Let $f,g: [0,1] \to X$ be a continuous function ($[0,1]$ has the subspace topology), where $X$ is an arbitrary topological space.
Define $h: [0,1] \to X: t \mapsto \begin{cases}f(2t) \quad0 \leq t \leq 1/2 \\g(2t-1) \quad 1/2 \leq t \leq 1\end{cases}$
How can I quickly verify that $h$ is continuous?
EDIT: It must be the case that $f(1) = g(0)$, by definition of $h$
I cannot use limits, as these are metric space concepts and $X$ is not necessarily metrizable.

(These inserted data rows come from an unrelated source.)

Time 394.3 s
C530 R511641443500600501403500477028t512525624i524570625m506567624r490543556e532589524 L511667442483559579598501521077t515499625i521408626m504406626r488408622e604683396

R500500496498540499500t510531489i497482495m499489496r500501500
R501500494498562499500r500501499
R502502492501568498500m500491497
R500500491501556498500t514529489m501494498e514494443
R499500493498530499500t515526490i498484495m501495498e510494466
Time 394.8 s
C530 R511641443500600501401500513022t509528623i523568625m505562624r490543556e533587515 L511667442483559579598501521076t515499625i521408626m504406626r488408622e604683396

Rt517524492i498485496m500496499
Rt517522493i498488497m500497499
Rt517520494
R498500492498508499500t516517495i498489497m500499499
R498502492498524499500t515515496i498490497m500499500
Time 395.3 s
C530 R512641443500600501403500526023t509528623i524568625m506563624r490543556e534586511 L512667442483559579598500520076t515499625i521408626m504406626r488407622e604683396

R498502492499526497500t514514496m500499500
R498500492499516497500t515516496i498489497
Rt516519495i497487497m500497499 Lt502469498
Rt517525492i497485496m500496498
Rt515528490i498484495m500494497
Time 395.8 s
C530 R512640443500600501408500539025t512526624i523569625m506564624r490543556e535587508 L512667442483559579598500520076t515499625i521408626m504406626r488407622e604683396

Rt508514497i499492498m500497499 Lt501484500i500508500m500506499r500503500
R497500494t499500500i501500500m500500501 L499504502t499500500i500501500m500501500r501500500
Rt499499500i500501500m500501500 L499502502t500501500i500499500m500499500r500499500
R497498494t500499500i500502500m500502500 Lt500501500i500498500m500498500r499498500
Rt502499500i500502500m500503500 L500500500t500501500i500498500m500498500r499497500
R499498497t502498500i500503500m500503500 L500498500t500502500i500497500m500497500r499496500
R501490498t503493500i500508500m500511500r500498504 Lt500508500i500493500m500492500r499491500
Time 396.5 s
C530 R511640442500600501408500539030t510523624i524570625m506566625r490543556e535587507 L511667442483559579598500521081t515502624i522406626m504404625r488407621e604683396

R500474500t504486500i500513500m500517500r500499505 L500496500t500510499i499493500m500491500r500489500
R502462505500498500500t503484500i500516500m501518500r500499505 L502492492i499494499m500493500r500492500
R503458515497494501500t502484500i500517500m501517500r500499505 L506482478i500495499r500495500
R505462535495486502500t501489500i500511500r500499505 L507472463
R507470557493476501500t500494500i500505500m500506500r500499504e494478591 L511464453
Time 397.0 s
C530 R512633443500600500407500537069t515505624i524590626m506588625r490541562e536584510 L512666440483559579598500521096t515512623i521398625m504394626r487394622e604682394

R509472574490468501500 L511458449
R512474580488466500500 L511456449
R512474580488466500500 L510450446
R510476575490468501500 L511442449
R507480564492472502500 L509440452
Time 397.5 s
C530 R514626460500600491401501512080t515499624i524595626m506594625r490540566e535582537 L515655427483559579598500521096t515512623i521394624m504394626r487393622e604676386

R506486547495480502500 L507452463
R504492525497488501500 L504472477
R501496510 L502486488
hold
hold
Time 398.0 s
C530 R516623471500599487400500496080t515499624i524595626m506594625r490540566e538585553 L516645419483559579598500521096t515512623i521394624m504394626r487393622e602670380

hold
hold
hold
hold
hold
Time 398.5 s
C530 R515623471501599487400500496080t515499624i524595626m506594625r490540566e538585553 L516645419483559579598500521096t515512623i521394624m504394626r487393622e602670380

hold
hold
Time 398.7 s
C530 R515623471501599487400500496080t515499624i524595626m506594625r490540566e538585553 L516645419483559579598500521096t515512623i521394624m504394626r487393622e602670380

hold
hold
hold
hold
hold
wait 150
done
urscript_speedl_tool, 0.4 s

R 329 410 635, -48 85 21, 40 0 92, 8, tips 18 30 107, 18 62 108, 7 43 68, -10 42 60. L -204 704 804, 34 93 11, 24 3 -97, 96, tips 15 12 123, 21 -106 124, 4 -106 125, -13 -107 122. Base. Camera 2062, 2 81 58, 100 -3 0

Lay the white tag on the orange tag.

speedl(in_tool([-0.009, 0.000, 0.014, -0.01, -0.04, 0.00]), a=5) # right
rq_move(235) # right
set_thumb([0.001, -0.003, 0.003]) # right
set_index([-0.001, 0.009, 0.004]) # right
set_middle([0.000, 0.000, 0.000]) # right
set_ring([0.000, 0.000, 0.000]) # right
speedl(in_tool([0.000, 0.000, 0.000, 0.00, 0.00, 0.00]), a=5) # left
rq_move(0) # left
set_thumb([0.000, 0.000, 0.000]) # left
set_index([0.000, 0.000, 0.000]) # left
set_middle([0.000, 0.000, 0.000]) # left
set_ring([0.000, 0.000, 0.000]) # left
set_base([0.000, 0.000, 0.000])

$t\rightarrow 2t$ is continuous for $0\leq t\leq 1/2$, and $f$ is continuous on $[0,1]$, then the composition $\varphi_{1}$ is continuous on $[0,1/2]$.
Similar reasoning is valid for $\varphi_{2}(t)=g(2t-1)$ on $[1/2,1]$.
$f$ is well-defined at $t=1/2$, and $[0,1/2],[1/2,1]$ are closed, by Gluing Lemma, $h$ is continuous:
\begin{align*} h^{-1}(F)&=\{t\in[0,1/2]: f(2t)\in F\}\cup\{t\in[1/2,1]: g(2t-1)\in F\}\\ &=\varphi_{1}^{-1}(F)\cup\varphi_{2}^{-1}(F) \end{align*} for closed sets $F$. Note that $\varphi_{1}^{-1}(F),\varphi_{2}^{-1}(F)$ are closed in $[0,1/2]$ and $[1/2,1]$ respectively, and hence closed in $[0,1]$.